The sender strives to maintain a good working relationship with the person in the future. This is accomplished by redefining the situation from one of sexual harassment to one of excessive stress. By reframing the message, the rhetorical communicator has found “a common drama in which to play” [Applying Communication Theory for Professional Life: A Practical Introduction: P.: 36-37].

Communication accommodation theory

Each one of us is aware that our style of speech changes depending on a wide range of variables such as the setting, the topic of discourse, the person we are interacting with, the purpose of the interaction, and so on. For instance, we tend to speak more slowly when conversing with foreigners, or use grammatically simple language with babies or children (babytalk). In other words, we accommodate to others by adjusting our communicational behaviour to the requisite roles that participants are assigned in a given context.

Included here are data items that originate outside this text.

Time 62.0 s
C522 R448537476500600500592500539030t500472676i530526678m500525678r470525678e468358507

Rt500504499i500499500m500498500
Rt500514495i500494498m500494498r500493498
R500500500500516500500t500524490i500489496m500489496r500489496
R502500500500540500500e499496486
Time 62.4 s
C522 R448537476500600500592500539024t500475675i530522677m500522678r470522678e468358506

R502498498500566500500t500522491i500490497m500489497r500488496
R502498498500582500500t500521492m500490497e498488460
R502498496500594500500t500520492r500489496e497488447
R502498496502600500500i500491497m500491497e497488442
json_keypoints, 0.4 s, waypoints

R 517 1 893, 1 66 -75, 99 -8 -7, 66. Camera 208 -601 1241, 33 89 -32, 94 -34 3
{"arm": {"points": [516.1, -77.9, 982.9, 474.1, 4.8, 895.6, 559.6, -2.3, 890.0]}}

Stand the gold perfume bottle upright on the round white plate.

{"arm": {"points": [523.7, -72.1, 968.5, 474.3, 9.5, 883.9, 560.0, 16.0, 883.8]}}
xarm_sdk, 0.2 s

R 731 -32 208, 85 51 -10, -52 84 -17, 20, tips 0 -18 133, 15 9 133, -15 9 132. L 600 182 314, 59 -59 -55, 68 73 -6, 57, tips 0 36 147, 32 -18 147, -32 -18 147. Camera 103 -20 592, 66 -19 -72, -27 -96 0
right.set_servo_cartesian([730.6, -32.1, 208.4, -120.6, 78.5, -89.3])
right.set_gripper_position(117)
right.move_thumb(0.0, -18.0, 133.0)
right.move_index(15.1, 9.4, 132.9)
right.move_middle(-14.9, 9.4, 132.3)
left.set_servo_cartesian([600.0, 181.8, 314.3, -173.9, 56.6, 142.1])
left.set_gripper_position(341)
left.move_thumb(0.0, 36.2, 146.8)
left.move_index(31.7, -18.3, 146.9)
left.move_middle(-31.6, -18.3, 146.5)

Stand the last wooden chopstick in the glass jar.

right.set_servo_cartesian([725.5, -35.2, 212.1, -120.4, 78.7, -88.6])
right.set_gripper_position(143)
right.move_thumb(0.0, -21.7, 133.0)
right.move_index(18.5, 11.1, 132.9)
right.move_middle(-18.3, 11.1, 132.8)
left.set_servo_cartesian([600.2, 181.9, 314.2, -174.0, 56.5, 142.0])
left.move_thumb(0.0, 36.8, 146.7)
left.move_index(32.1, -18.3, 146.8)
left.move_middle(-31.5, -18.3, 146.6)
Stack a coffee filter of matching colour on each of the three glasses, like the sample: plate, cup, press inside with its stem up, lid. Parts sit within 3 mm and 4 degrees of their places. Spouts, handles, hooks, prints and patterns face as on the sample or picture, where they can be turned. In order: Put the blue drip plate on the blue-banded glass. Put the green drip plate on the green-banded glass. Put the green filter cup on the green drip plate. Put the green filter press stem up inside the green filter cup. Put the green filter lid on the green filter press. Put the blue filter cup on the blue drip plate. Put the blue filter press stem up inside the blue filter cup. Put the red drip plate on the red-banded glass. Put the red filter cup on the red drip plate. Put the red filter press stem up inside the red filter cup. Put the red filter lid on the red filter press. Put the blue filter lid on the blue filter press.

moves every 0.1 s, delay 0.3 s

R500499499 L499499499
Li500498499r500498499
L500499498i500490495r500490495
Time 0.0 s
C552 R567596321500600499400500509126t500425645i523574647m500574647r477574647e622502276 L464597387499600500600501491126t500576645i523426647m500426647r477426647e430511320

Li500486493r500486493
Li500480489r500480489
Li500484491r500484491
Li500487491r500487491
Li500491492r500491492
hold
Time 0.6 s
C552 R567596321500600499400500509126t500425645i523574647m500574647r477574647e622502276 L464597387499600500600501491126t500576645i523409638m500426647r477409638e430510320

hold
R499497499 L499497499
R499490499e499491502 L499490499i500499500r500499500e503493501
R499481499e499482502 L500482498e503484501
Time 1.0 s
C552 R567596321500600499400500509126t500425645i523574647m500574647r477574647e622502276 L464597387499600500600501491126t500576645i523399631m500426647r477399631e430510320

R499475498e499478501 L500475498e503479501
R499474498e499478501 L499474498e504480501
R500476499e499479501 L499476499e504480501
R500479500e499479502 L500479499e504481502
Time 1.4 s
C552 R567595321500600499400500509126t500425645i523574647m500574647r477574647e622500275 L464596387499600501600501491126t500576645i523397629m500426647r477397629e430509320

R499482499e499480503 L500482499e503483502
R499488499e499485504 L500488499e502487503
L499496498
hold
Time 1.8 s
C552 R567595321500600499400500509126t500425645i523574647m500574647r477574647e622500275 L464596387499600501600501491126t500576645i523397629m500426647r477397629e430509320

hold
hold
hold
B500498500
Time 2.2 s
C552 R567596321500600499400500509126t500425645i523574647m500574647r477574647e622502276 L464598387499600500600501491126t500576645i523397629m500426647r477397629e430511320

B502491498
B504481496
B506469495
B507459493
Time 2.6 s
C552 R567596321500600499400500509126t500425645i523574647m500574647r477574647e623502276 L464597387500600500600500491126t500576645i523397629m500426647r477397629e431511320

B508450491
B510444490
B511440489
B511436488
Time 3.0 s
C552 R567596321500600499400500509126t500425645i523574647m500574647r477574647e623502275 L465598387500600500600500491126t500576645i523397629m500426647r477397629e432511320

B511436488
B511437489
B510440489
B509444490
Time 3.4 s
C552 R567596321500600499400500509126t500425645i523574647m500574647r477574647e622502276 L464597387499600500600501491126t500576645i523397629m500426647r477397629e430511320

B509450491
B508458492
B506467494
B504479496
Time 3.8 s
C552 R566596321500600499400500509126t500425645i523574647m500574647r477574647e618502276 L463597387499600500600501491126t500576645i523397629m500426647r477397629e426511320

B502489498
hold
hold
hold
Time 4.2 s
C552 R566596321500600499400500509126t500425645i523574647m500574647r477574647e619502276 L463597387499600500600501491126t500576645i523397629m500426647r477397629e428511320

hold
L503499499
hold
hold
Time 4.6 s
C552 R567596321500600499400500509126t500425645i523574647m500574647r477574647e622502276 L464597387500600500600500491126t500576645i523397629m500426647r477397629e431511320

Communication accommodation theory (CAT) is a theory of communication developed by Howard Giles, Donald Taylor and Richard Bouhris. It argues that “when people interact they adjust their speech, their vocal patterns and their gestures, to accommodate to others. It explores the various reasons why individuals emphasize or minimize the social differences between themselves and their interlocutors through verbal and nonverbal communication. This theory is concerned with the links between language, context and identity. There are two main accommodation processes described by this theory: convergence and divergence. Convergence refers to the strategies through which individuals adapt to each other’s communicative behaviors, in order to reduce these social differences. Meanwhile, divergence refers to the instances in which individuals accentuate the speech and non-verbal differences between themselves and their interlocutors. Sometimes when individuals try to engage in convergence they can also end up over-accommodating, and despite their good intentions their convergence can be seen as condescending. There are various examples of communication accommodation theory that we observe everyday in our day to day life. For example when we are speaking to the elderly we tend to change our speech and mannerism. We tend to speak in a softer tone and show respect through our speech and actions. During our day, we tend to change and adapt in every situation like talking to the boss, talking to parents, talking to children we change in every situation. Researchers used this phenomenon to formulate a theory on how we can get people to trust us. They stated that we can just subtly copy the mannerisms, speech, actions of the person we are interacting with. On a subconscious level they tend to like and approve of us. Thus communication accommodation can be used to develop a better relation with other individuals. For example: http://youtu.be/Cc7quH-i_0w

The above link shows a video where Phoebe (of F.R.I.E.N.D.S) is trying to accommodate to Mike's parents on their first meet. Here, we can see that she has changed her typical American accent to a 'posh' accent. Communication Accommodation Theory does not only apply to one's way of speaking but it may also be applied to how one may dress.